If there are any huge surprises in these early returns, I’m not seeing them. If anything, the ratings for American and United might be a little higher than I expected, given the level of vitriol they incur on social media. That said, 3 stars on TripAdvisor is nothing to gloat about. The median score so far is 3.7, the company told the Washington Post—just a little lower than the median for hotel reviews. And the featured “recent reviews” when I visited the site Friday were not exactly flattering.

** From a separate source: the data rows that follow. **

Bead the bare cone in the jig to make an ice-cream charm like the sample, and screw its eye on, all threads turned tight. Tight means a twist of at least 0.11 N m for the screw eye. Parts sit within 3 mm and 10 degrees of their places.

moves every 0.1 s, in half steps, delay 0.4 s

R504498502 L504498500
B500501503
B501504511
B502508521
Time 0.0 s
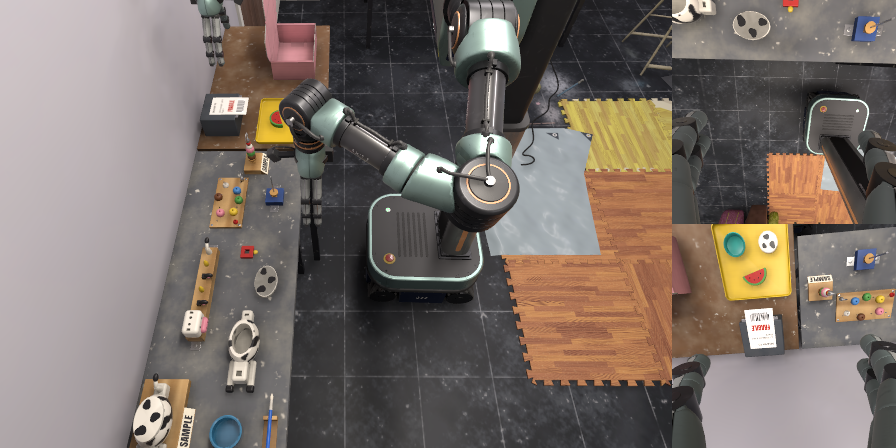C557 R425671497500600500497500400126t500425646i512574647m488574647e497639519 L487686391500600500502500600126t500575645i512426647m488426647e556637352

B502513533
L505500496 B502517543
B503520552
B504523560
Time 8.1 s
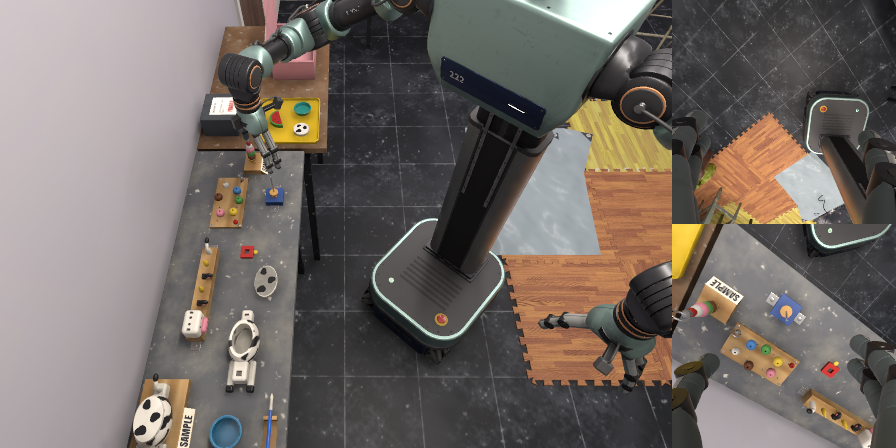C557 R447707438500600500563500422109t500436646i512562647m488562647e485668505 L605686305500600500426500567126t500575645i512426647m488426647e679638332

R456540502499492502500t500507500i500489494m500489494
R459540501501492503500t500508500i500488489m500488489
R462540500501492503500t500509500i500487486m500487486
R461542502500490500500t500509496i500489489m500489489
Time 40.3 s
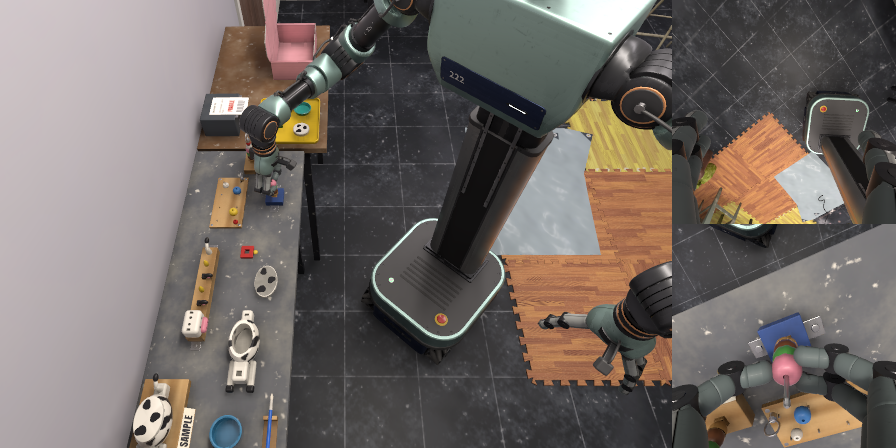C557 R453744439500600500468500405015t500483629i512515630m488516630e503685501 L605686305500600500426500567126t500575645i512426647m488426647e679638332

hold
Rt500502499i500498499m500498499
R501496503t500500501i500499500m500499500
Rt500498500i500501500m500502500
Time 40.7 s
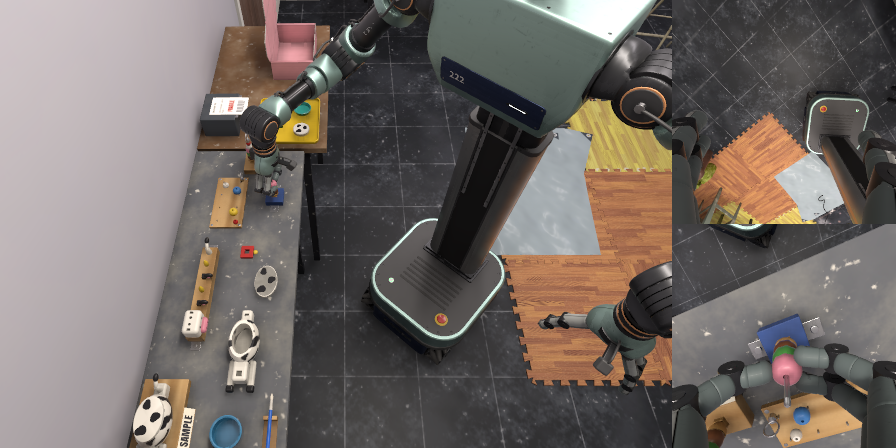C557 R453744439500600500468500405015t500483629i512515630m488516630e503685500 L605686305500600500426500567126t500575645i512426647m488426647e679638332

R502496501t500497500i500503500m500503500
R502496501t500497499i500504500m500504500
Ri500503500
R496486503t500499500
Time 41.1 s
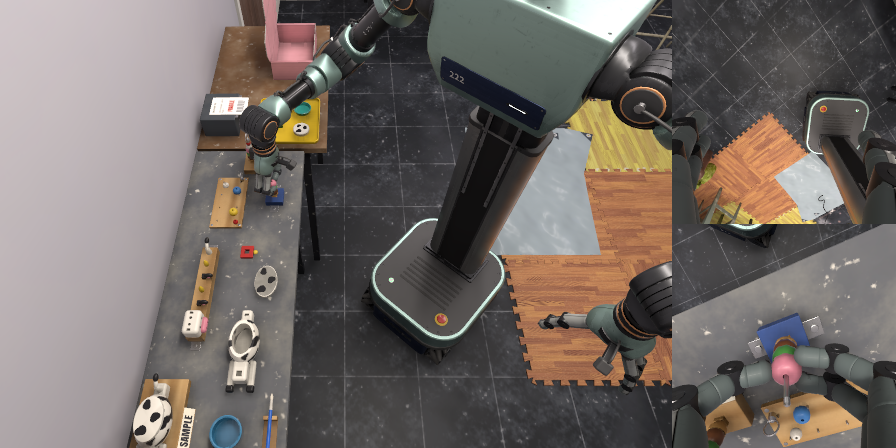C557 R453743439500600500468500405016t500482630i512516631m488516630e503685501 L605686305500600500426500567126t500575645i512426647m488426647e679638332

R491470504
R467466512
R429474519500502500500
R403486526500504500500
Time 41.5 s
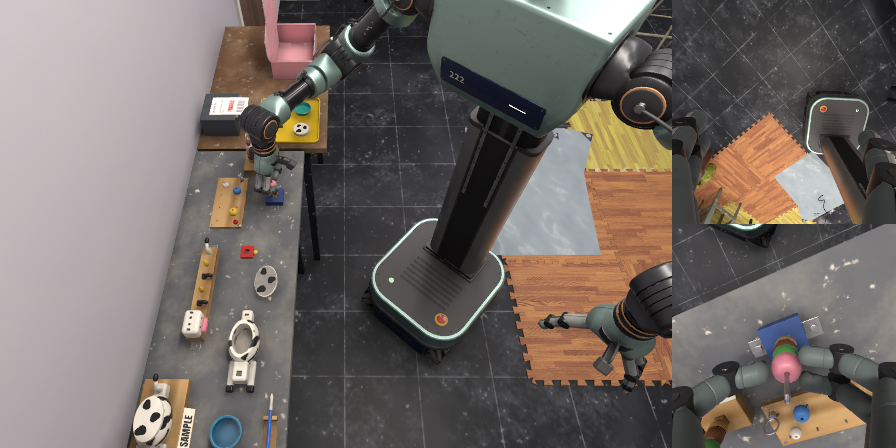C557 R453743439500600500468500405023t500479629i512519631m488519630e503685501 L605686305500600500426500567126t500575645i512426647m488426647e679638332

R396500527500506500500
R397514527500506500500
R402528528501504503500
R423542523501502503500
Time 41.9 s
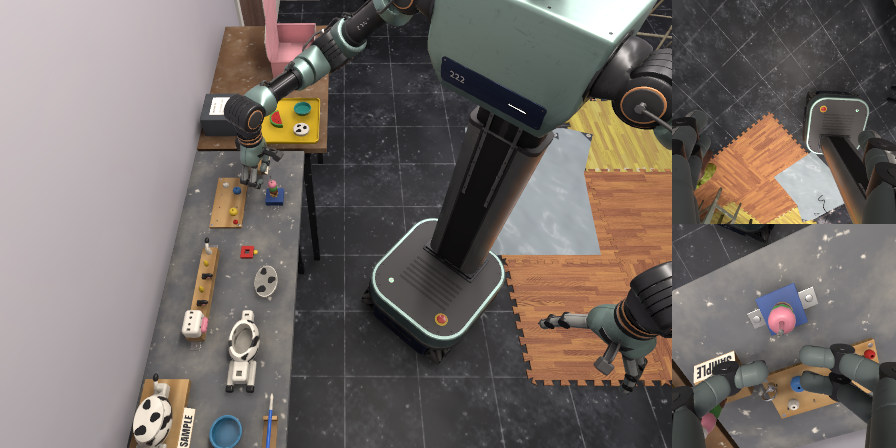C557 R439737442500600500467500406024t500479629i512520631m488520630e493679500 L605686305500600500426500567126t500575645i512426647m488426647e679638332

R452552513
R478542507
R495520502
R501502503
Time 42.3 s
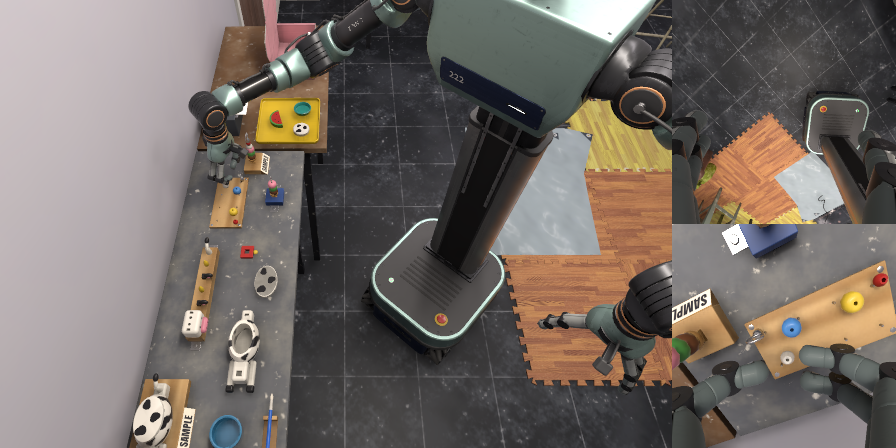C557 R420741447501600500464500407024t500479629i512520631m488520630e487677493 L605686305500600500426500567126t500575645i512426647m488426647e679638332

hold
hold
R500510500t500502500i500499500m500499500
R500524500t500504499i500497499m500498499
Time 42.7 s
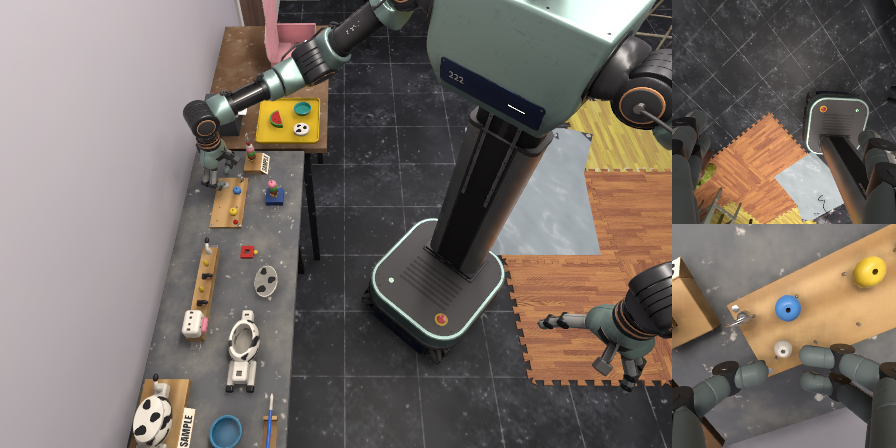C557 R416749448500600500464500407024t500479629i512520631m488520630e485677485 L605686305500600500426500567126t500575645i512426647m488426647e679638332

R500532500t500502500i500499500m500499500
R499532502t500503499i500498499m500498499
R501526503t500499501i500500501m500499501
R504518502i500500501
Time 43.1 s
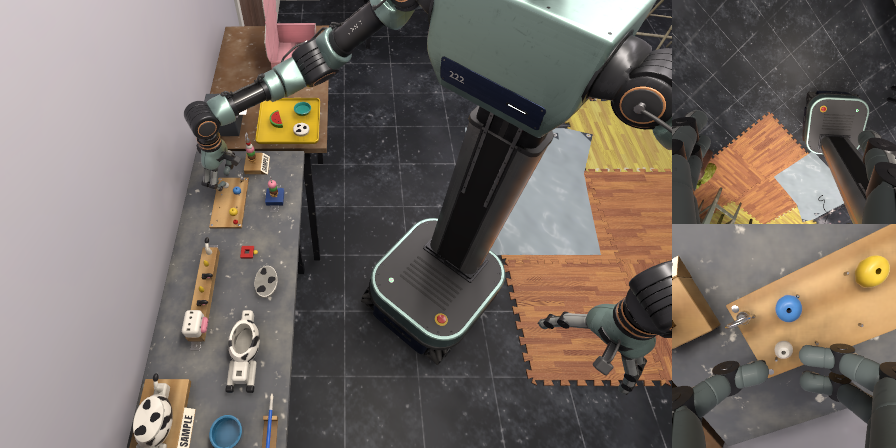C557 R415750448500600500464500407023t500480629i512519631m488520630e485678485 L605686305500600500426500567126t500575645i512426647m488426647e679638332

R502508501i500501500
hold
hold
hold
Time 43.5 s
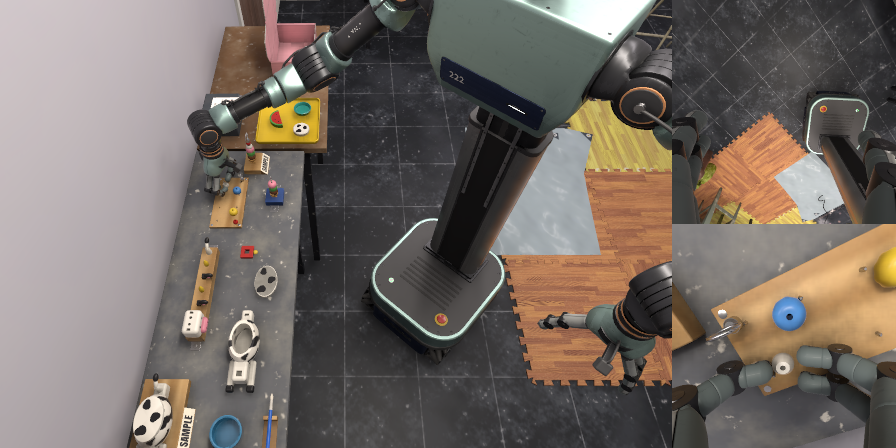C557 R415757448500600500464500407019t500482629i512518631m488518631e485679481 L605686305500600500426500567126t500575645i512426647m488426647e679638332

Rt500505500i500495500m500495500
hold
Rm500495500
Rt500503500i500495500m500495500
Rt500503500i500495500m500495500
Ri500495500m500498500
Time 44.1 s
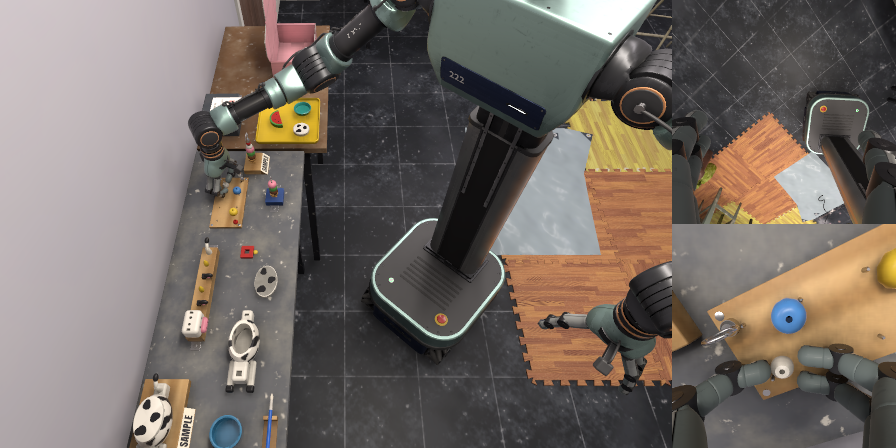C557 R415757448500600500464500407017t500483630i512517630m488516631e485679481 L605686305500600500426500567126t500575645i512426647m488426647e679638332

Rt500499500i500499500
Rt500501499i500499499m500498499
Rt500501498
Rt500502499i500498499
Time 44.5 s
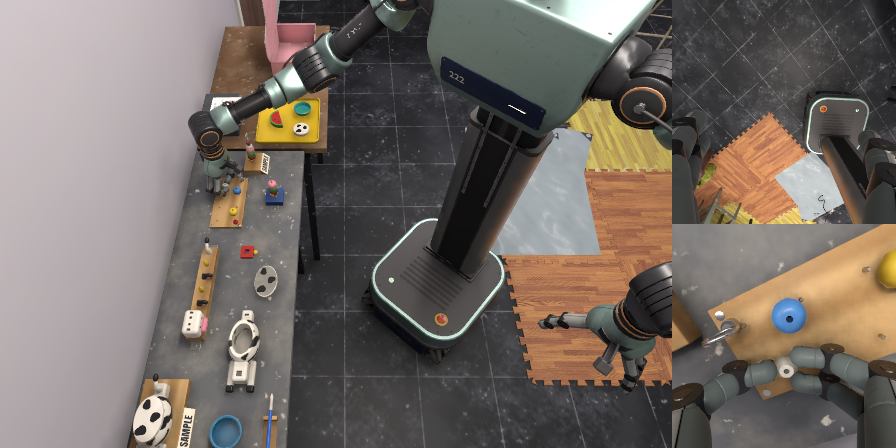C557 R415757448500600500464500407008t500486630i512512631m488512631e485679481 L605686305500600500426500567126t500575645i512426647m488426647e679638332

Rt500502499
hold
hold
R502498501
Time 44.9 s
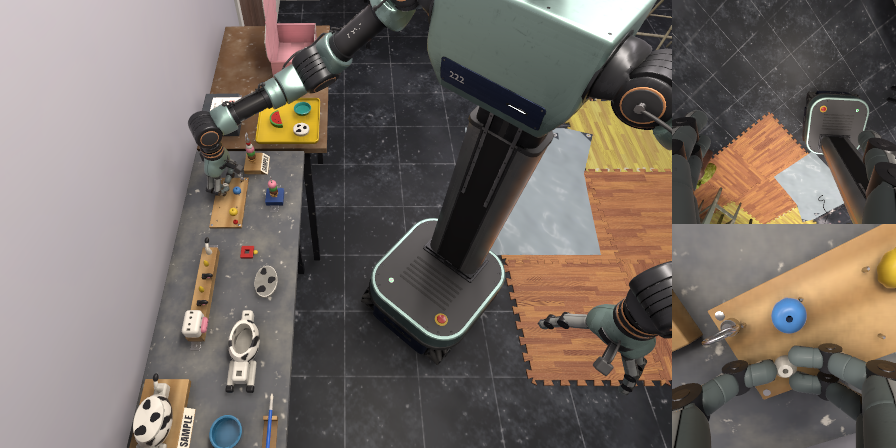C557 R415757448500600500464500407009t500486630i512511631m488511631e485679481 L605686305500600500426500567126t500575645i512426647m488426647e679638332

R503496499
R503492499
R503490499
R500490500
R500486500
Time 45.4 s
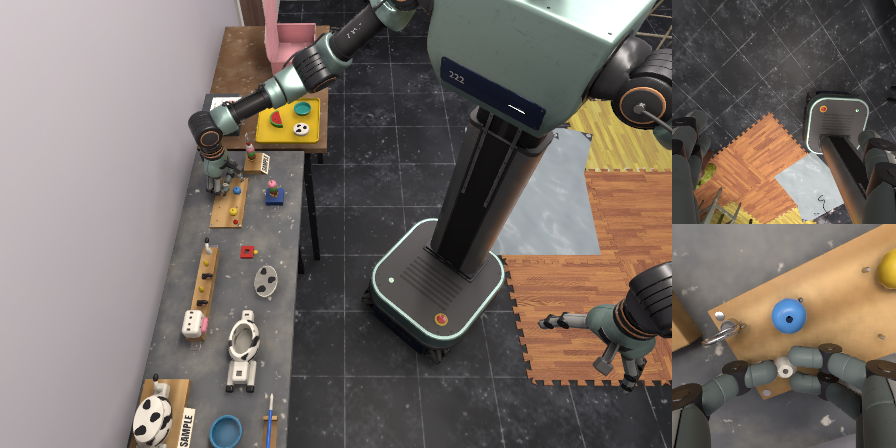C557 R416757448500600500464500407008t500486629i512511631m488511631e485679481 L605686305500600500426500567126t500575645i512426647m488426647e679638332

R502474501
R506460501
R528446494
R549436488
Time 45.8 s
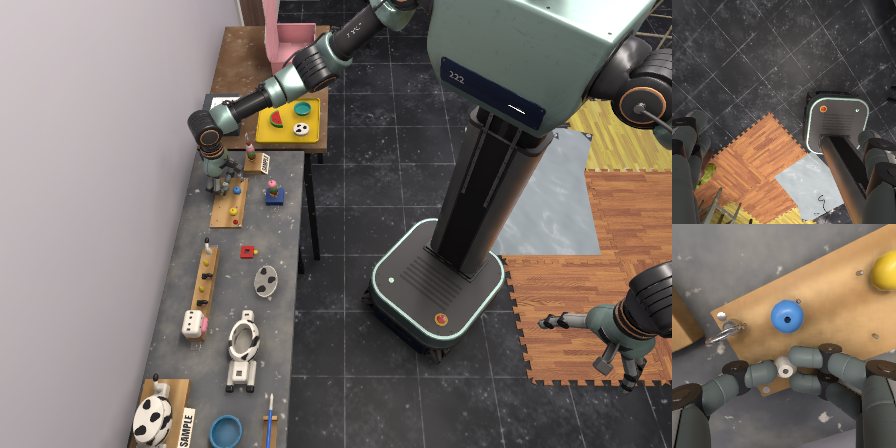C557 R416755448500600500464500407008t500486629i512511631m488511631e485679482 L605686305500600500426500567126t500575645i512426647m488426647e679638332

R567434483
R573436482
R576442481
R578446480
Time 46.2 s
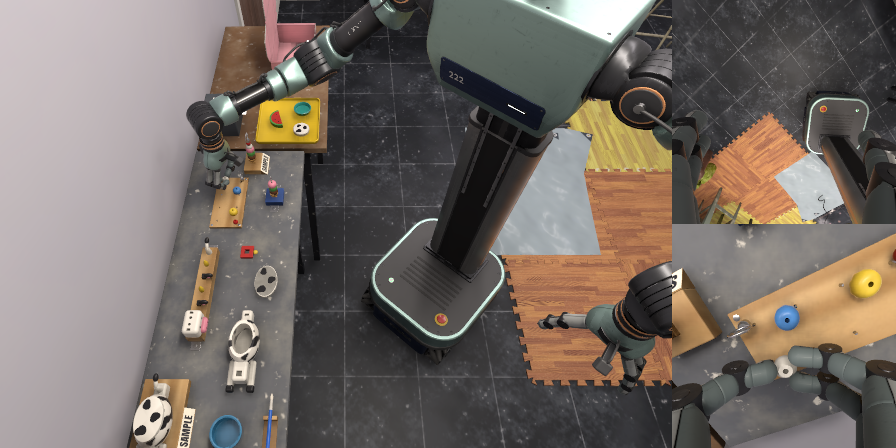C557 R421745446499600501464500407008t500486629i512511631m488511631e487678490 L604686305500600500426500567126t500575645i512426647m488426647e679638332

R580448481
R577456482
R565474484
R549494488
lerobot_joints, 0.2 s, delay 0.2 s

If nothing else, disgruntled flyers have a new place to vent.

Screenshot / TripAdvisor

I’ve written in the past about some of the subtle biases that shape restaurant ratings on Yelp. Some may turn out to apply to TripAdvisor airline reviews as well, while others won’t. Regardless, customer reviews seem unlikely to have as profound an impact on airlines as they have on restaurants, given the relatively limited competition they face, especially on domestic routes. It’s not as if United is unaware that it isn’t exactly beloved—it already ranks last in at least one existing customer satisfaction survey. It’s just that, well, running a big airline is hard, and delivering consistently great customer service would require a pretty dramatic turnaround in the corporate culture. No doubt there are a lot of other priorities on its list—like cutting down on those FAA safety violations—besides bumping its 3 stars on TripAdvisor up to 3.5.

Still, it can’t hurt to add a highly visible new customer satisfaction metric to the equation for the airlines to try to improve. If nothing else, passengers subjected to a terrible experience now have a convenient place to vent about it.